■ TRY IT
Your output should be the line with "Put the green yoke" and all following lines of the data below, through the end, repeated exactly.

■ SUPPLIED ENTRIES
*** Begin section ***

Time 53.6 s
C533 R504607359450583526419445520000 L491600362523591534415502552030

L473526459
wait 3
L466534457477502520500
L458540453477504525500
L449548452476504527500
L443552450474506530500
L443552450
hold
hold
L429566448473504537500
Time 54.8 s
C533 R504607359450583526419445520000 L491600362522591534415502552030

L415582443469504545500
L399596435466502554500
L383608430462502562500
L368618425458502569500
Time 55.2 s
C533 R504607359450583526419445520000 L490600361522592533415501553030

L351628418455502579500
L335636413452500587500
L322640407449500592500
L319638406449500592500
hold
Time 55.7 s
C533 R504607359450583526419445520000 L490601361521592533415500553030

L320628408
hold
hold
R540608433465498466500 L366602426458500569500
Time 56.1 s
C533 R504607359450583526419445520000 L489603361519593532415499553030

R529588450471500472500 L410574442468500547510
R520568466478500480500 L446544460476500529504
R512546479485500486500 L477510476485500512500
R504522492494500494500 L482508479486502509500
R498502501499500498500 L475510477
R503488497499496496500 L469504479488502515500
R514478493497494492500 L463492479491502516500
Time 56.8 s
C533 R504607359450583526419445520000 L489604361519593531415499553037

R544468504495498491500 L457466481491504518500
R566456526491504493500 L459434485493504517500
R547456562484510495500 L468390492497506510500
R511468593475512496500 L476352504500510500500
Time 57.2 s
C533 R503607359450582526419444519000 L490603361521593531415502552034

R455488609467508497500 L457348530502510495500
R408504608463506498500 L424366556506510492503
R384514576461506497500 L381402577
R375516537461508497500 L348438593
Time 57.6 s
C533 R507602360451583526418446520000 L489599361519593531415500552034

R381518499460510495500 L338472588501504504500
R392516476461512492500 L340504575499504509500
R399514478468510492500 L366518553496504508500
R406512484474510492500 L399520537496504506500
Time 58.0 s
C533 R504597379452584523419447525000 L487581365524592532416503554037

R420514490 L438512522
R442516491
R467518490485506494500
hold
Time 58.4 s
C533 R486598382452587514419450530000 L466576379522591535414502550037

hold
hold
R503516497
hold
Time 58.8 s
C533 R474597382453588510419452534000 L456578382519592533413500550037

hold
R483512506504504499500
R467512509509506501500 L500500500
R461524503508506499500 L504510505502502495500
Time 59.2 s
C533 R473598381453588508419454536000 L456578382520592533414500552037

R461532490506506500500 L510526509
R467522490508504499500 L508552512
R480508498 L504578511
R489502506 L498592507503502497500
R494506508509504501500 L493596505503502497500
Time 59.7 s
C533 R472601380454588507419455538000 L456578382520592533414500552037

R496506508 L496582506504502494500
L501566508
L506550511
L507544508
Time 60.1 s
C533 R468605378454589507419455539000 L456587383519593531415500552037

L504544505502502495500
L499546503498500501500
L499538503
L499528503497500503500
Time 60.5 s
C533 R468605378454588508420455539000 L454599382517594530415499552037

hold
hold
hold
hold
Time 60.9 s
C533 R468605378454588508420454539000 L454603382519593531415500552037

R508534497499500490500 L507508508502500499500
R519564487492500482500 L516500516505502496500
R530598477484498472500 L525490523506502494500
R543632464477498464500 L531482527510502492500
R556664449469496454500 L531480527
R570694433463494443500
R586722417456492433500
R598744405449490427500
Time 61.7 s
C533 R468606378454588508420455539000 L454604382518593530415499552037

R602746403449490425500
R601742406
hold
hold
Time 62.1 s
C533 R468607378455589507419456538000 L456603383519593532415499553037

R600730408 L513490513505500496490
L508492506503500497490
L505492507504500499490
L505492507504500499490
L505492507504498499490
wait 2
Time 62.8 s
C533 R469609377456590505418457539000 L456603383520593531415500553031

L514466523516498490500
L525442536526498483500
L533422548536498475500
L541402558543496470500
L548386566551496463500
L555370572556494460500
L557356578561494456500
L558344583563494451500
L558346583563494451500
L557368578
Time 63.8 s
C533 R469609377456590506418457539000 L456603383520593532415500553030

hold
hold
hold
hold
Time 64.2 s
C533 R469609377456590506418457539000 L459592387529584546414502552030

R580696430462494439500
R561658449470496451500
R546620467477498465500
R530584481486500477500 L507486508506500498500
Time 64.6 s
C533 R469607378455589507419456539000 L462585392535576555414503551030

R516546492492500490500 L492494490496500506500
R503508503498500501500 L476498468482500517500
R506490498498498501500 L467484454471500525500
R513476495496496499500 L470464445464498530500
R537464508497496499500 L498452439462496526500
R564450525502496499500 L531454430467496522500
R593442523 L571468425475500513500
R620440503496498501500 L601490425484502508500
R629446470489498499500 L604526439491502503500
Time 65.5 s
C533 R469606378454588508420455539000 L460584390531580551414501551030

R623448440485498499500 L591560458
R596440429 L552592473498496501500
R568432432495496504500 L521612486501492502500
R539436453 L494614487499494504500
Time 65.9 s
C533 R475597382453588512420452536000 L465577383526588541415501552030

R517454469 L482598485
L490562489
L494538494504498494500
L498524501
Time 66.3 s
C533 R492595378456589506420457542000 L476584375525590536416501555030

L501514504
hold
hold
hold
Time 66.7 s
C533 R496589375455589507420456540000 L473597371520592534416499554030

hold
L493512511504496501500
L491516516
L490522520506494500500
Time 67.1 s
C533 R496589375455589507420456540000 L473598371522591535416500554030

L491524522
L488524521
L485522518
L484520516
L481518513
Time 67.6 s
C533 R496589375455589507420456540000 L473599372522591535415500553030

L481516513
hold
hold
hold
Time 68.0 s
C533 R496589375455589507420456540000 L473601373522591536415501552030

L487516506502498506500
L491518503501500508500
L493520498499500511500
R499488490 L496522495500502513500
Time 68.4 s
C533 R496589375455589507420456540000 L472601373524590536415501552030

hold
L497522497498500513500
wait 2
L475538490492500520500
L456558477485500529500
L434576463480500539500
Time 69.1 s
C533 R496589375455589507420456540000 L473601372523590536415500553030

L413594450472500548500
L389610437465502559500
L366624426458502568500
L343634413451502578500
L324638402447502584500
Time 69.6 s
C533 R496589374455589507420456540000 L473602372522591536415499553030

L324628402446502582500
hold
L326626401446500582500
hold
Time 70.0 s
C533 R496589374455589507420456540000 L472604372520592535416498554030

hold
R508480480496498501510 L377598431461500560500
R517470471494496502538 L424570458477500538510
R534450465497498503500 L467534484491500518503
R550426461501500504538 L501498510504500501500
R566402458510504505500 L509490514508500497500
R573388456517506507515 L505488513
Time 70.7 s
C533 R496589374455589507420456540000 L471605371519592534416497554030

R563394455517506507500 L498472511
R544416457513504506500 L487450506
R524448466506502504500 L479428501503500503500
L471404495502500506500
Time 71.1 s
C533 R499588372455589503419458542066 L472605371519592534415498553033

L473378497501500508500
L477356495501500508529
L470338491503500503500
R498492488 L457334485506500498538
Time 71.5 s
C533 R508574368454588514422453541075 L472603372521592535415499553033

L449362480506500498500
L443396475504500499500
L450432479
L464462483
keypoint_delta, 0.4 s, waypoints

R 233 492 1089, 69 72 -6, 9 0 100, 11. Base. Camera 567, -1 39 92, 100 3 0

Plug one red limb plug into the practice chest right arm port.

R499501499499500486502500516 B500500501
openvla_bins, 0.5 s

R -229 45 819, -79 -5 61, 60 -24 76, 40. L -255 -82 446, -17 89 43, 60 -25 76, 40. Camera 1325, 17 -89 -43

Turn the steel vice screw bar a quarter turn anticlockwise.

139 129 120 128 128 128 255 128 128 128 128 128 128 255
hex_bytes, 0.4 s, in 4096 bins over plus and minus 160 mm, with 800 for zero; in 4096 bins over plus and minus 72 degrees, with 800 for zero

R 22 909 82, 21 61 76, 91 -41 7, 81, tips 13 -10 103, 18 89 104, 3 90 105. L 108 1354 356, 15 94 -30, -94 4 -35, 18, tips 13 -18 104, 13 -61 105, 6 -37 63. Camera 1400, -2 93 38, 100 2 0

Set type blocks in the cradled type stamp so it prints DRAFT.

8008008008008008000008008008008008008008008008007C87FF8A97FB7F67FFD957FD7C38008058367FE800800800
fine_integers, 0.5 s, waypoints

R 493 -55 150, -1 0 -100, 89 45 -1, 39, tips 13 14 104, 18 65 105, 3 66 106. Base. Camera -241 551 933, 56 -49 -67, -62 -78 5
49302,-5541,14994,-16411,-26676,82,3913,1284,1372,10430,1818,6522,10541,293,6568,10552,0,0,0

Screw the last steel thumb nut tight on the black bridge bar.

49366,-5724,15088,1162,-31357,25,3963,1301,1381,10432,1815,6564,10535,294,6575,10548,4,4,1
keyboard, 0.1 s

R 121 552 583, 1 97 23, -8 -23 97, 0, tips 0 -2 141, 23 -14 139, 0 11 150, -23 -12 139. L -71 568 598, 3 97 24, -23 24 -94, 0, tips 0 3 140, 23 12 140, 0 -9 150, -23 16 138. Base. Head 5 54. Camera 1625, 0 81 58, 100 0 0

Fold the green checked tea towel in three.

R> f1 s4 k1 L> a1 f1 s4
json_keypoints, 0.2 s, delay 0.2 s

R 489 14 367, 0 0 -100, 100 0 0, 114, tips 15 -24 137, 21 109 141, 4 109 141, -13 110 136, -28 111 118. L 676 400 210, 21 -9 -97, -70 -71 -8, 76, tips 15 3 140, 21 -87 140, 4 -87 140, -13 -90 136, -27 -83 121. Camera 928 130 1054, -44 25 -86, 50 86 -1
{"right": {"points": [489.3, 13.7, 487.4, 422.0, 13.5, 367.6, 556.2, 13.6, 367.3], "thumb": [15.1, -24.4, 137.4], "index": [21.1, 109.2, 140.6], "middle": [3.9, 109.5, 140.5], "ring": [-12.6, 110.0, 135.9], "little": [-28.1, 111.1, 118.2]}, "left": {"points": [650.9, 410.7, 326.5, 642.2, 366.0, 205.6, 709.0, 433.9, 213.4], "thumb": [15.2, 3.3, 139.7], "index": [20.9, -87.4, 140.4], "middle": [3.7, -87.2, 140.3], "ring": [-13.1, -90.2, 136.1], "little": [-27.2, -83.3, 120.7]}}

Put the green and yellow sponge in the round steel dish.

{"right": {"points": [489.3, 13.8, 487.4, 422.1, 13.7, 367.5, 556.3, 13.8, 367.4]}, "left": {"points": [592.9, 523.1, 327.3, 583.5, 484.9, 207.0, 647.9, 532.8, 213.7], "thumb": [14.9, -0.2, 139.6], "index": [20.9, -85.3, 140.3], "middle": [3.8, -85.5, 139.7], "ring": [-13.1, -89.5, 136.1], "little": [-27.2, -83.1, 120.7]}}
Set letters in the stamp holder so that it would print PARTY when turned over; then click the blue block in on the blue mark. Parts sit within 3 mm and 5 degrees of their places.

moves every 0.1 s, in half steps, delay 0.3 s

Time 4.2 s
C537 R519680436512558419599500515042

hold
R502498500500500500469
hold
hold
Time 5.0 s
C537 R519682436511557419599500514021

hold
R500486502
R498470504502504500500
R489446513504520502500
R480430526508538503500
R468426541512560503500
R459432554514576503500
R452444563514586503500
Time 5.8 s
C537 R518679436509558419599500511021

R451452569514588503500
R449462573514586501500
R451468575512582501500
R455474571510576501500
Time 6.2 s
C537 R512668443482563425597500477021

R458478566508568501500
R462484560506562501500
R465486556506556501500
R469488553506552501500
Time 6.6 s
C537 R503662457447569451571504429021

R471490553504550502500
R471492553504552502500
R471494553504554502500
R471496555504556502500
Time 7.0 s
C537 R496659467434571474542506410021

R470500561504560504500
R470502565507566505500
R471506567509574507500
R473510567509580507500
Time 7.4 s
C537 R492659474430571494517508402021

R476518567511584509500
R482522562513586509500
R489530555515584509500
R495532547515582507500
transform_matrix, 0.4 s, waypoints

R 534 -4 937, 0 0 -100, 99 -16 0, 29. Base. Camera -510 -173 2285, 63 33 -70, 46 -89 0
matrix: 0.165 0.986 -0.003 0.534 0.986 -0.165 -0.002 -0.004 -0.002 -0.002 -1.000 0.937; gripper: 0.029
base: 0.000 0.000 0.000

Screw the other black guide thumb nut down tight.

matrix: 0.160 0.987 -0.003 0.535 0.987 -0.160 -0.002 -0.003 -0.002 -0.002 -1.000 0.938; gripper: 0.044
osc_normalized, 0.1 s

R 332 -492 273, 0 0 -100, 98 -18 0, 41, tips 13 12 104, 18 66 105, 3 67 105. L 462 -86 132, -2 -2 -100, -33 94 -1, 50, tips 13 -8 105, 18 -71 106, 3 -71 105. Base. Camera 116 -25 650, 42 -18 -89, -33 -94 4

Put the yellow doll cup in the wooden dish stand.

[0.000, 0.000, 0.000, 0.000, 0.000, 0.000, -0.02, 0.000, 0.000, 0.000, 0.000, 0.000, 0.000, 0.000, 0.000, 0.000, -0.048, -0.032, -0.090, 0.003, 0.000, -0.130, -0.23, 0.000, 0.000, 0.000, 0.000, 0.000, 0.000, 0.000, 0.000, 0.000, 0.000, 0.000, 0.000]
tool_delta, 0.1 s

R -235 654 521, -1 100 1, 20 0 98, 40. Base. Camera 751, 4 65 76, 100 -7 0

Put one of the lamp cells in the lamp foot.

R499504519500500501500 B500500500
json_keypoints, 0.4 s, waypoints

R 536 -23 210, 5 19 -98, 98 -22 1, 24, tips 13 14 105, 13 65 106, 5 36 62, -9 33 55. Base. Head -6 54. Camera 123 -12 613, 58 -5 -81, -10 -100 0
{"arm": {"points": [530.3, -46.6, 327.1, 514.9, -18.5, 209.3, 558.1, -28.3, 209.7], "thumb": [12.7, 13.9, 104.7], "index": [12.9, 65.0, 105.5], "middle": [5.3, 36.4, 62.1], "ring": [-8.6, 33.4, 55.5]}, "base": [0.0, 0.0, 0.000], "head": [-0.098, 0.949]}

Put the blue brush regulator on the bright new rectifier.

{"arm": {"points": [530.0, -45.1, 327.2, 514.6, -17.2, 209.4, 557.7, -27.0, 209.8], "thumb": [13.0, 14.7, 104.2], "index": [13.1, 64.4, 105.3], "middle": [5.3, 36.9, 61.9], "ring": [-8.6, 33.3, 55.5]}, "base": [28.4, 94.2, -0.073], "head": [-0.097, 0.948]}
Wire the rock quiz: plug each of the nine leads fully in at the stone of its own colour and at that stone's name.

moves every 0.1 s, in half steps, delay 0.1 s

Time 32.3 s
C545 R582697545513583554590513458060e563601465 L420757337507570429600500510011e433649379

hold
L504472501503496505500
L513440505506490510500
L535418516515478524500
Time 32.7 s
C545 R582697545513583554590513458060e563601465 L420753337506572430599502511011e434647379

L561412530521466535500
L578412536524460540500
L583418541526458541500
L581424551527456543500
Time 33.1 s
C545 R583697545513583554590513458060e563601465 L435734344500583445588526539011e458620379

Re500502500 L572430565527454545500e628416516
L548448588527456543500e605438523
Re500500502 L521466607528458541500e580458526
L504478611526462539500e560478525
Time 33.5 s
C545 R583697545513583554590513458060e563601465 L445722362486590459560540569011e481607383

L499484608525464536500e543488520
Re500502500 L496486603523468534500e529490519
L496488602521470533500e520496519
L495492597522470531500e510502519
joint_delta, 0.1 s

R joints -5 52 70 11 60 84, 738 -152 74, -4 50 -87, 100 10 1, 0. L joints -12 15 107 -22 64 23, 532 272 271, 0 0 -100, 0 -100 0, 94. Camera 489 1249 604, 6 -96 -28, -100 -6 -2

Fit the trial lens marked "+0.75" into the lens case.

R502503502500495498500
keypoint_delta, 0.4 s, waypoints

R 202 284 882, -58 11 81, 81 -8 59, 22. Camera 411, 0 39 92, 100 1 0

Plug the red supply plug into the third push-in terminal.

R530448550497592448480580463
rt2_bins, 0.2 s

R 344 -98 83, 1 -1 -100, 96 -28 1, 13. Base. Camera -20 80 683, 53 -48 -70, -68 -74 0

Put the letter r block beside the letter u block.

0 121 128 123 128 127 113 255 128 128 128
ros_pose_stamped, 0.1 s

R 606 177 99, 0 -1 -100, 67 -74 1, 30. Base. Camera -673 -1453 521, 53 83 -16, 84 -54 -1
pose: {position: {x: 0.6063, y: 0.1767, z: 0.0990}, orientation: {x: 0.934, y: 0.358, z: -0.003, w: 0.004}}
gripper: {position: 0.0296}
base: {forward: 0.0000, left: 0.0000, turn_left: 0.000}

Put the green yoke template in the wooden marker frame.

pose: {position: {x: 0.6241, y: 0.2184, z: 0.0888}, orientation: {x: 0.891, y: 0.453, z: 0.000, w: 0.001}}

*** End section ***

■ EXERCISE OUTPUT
Put the green yoke template in the wooden marker frame.

pose: {position: {x: 0.6241, y: 0.2184, z: 0.0888}, orientation: {x: 0.891, y: 0.453, z: 0.000, w: 0.001}}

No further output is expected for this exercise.